オンボーディング(on-boarding)は飛行機や船に乗っている状態のon-boardの派生語であり、これは新しいクルーや乗客に慣れてもらうための必要なサポートをするプロセスを意味します。

オンボーディングという言葉は、主にIT企業のシステム導入の際に顧客の定着までのサポートをし、満足度を高めて解約を防ぐ一連のプロセスとして使われることが増えてきました。

今回取り上げるのは人事の分野で使われている、新卒/中途社員のジョイン時や新人マネージャーを適切な部署に配属し、その部署で戦力化するための一連のプロセスを意味するオンボーディングです。

なお、リモートワークの浸透に伴い、遠隔でオンボーディングを行うケースも一般化しつつあります。

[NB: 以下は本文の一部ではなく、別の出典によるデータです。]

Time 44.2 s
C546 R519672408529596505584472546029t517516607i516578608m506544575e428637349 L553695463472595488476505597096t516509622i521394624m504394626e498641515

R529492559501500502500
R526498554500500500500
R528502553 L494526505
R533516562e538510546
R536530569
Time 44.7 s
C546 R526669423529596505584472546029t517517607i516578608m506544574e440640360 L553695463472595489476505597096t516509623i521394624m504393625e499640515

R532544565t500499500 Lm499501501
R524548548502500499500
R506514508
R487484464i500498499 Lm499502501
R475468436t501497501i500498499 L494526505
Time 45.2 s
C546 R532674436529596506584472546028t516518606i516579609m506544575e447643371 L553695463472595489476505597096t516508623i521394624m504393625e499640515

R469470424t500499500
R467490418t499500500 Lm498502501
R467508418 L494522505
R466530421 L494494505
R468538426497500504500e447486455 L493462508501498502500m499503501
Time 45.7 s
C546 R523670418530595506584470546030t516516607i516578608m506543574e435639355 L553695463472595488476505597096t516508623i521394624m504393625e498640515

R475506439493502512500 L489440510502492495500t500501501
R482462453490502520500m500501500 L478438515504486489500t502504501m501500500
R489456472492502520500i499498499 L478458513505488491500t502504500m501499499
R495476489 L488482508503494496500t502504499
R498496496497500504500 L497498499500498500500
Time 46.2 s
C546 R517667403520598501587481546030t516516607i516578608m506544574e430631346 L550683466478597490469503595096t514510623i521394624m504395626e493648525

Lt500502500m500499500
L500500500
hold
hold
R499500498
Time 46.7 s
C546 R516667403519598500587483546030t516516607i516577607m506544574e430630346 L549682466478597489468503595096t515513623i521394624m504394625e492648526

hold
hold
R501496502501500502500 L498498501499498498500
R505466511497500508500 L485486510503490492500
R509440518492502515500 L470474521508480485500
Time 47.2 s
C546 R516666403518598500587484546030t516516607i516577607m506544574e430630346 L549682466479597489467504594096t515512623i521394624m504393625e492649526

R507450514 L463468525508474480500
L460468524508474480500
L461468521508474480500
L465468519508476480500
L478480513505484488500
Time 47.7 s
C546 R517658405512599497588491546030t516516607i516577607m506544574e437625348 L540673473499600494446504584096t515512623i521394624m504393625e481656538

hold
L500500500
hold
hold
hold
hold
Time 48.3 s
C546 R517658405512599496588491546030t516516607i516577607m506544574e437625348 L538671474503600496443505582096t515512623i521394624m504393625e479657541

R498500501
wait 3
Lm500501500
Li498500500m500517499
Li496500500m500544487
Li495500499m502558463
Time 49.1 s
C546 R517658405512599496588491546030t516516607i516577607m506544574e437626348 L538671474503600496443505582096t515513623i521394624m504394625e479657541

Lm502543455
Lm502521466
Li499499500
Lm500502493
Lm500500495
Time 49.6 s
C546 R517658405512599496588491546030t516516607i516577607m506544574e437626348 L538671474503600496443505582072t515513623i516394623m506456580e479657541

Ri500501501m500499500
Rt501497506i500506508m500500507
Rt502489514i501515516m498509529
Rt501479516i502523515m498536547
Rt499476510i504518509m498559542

リモートワークにおけるマネジメントやコミュニケーションのポイントは下記をご覧下さい。

オンボーディングの意味・目的

欧米の企業ではすでに多くの企業がこのオンボーディングを取り入れていますが、日本でもOJTという形で新人教育を行っている企業が多いのではないでしょうか。

オンボーディングは新人教育に止まらず、既存メンバーとのコラボレーションにより企業の生産性を高めることが目的となっています。

1)採用した社員の即戦力化

新入社員の戦力化には約半年かかると言われています。

オンボーディングにより早期に即戦力化できることで企業側には業績の向上新入社員側には早期に成功体験を得られることで企業へのエンゲージメントの向上が期待されます。

2)早期離職防止

終身雇用、年功序列の時代は終わり、約10%の新卒社員が1年で転職する時代となりました。

早期離職は採用コスト面も大きいですが、離職者の周囲のモチベーション低下にも繋がり、企業全体のエンゲージメント低下を招きやすくなります。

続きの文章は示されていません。